Instrumentation and chromatographic conditions

Chromatographic separation was performed on an Agilent 1100 HPLC system (Agilent Technologies, Inc., Santa Clara, CA, USA) equipped with a quaternary pump, an autosampler, a degasser, an automatic thermostatic column compartment, a diode-array detector, and a computer with Chemstation software used for HPLC data analysis. An Agilent HC-C18 reversed-phase column (5 μm, 250 mm × 4.6 mm) together with an Agilent HC-C18 guard column (5 μm, 12.5 mm × 4.6 mm) were used, with the column temperature set to 40 °C. HPLC–diode-array detection was used to assay the purity of reference compounds. The following binary gradient elution system comprising 0.06 vol% triethylamine and 0.6 vol% acetic acid in water (phase A, pH adjusted to 4.0 with formic acid) and acetonitrile (phase B) was used: 0–5 min, 5% B; 5–15 min, 5–10% B; 15–45 min, 10–30% B; 45–65 min, 30–85% B; 65–90 min, 85% B. The above run was followed by a 15-min equilibration period prior to the injection of the next sample. Absorbance was monitored at 280 nm, the mobile phase flow rate equaled 1 mL/min, and on-line UV spectra were recorded in the range of 190–500 nm. The injection volume equaled 10 μL.

Method validation

The method was validated for repeatability, precision, stability, and accuracy following the International Conference on Harmonization guidelines and several reports on determination analysis5. Repeatability was assessed by analyses of five independently prepared extracts of C. yanhusuo samples. Precision was validated by injecting the same sample solution five times within a day. The stability test was performed by injecting the identical sample 0, 2, 4, 6, 12, and 24 h after preparation. During this period, the solution was kept at room temperature37. For the recovery test, conducted to evaluate accuracy, a 1.0-g powdered sample of C. yanhusuo was independently weighed five times and spiked with a known amount of THP (approximately equivalent to 1.0 times the amount contained in the actual plant sample) using the corresponding standard. The spiked samples were extracted and quantified as outlined above.

Data analysis

For representative chromatographic fingerprint establishment, all samples were analyzed using the presented methods, and the obtained data were exported in AIA format and imported into a professional software package named Computer-Aided Similarity Evaluation System for Chromatographic Fingerprint of Traditional Chinese Medicine (China Committee of Pharmacopeia, 2004A).

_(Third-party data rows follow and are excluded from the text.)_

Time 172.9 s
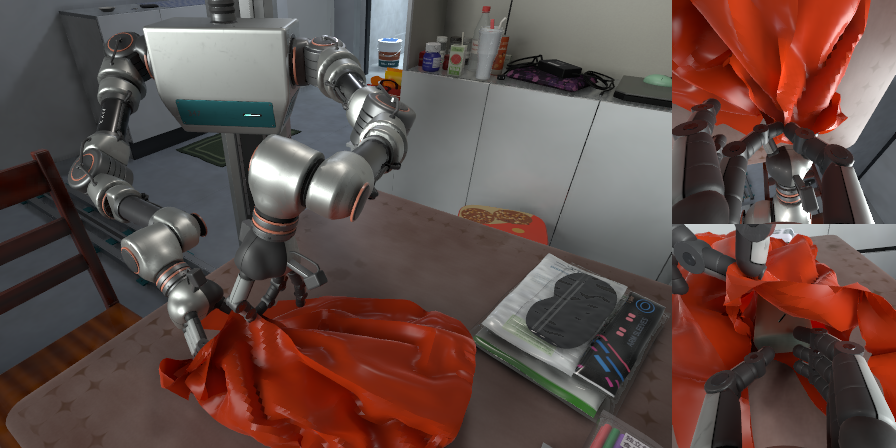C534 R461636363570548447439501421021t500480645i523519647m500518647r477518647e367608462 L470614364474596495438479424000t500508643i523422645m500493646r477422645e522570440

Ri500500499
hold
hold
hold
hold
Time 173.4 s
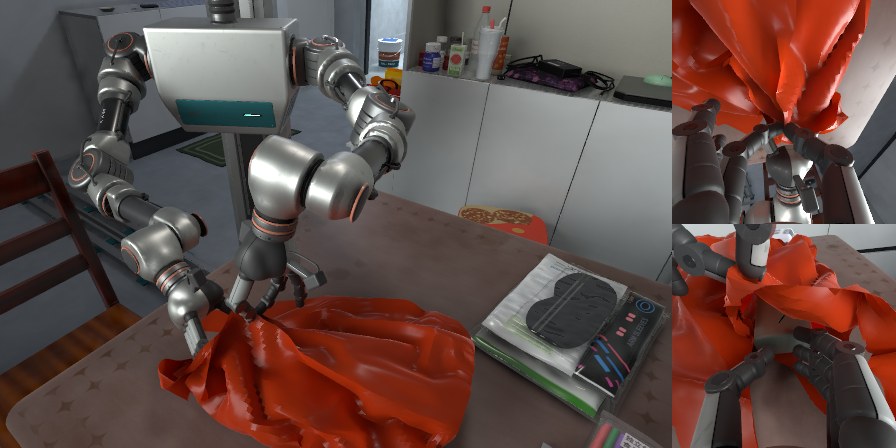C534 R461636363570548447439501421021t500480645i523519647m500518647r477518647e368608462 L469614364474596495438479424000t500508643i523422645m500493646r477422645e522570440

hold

This system enabled us to accurately determine the similarity of the chemical composition distribution for synchronization and quantitative comparison, as recommended by the State Food and Drug Administration of China24. Additionally, PCA and HCA were performed for pre-standardized data using the DPS software package (version 8.01)38. Components were supposed to draw the PCA scatter plot. The average-linkage-between-groups method was then applied for HCA, with square Euclidean distance used to establish the distance matrix between observations39.